Something thumped them from behind, Stanley taking the blow. It was a musket butt, the concussed knight felt little. Nicholas, already bent at the knees, swivelled round as hard as he could, sword out wide, and sliced into the fellow’s hamstrings. There was no time to finish him, but he hoped that would stay him enough. They staggered to the brink of the parapet flattened by cannon fire, he dropped his sword to the ground, more dangerous to take than to leave, and dragged them both over the edge.

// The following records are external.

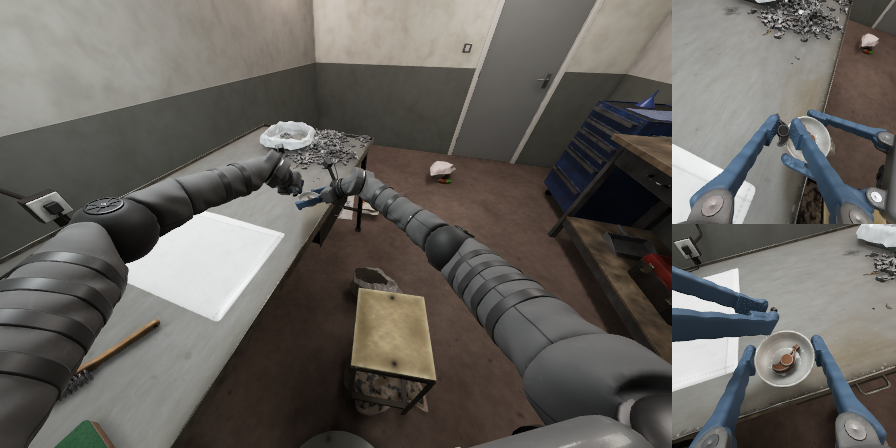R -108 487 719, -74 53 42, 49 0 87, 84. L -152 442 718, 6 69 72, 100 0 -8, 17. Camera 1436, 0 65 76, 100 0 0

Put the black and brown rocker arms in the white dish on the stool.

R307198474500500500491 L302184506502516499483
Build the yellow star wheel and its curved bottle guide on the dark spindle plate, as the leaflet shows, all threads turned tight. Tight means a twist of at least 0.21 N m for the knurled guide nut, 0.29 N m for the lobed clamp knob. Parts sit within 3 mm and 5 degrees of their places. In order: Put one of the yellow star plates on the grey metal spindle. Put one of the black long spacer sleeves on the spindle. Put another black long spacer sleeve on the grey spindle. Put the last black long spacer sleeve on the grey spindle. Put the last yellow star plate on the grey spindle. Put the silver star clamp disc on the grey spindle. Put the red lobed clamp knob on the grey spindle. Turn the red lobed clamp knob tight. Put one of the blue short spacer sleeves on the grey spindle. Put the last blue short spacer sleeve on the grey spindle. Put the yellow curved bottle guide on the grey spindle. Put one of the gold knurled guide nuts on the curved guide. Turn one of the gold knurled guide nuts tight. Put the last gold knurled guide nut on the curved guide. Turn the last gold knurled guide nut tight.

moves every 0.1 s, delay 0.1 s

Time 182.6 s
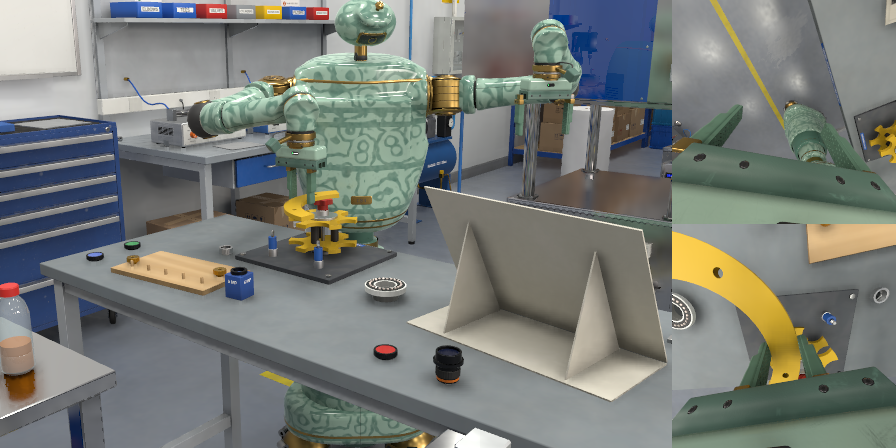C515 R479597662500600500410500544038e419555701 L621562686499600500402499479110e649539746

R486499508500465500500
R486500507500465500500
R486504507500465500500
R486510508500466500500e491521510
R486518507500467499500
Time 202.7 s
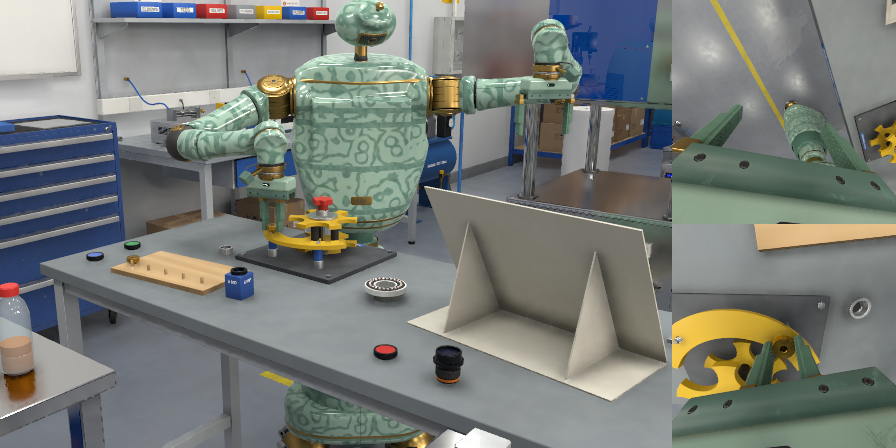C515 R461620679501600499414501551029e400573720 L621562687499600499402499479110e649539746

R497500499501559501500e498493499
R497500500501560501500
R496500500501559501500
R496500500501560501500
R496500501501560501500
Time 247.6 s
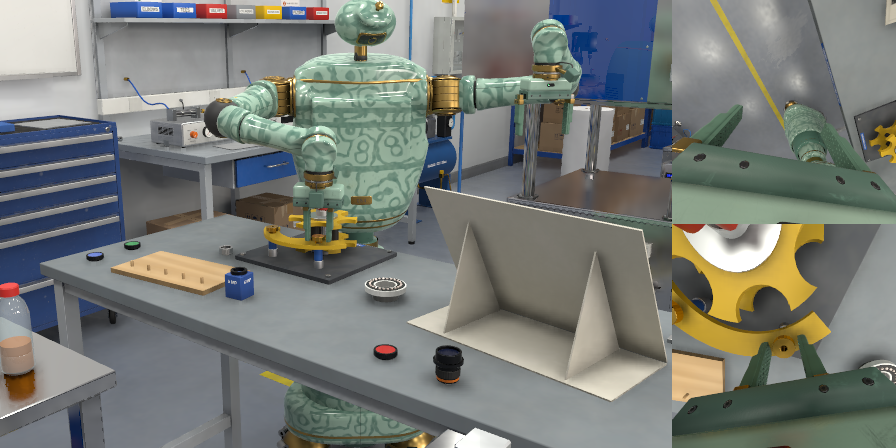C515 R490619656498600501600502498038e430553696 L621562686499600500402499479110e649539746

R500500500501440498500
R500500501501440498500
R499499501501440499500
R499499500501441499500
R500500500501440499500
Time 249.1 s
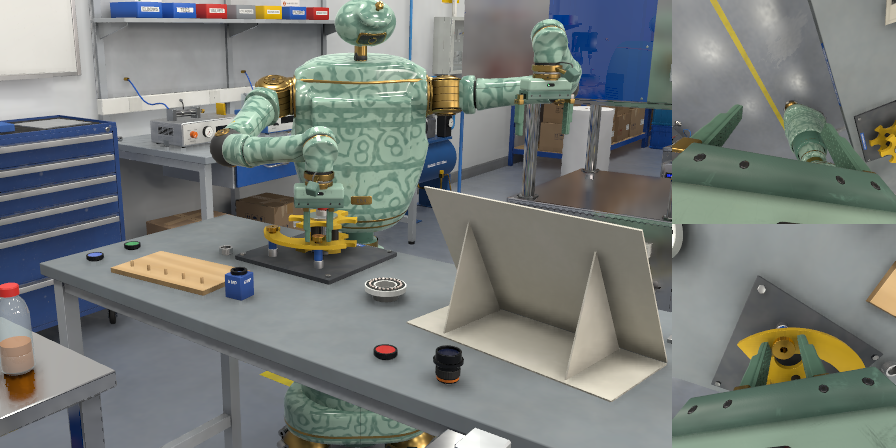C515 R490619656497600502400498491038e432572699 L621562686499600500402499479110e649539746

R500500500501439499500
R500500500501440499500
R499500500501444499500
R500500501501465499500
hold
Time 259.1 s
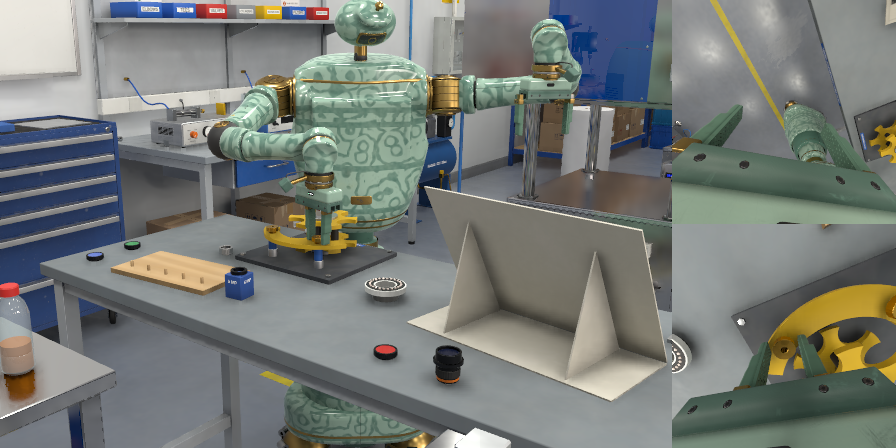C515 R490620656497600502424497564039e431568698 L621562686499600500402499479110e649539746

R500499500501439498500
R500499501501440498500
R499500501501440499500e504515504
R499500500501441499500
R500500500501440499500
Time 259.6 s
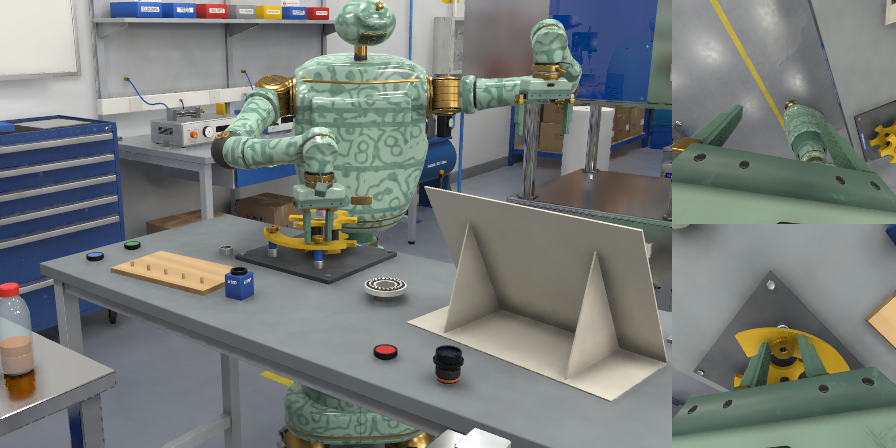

Like a drunk man, Stanley hit the steeply sloping rocky ground twenty feet below and rolled on down without apparent injury, coming to rest entangled in the last clumps of brushwood before they gave out to bare sea-washed rock. Nicholas screamed out in agony, he couldn’t help himself, landing with hands outstretched, palms scraped raw, one knee feeling as if it had fully shattered, hipbone bashed, feet curled up and red with pain. But of course the Turks had the fort surrounded by men, and some were already running over to where they lay to finish them.

Stanley flopped over onto his back, his wounded arm useless, gazing up at the dark Mediterranean summer night with his blue English eyes, murmuring softly to himself words Nicholas could no longer understand. The air was filled with the sweet aromatic smell of crushed thyme, the first sweet smell they had known in weeks, and Stanley smiled.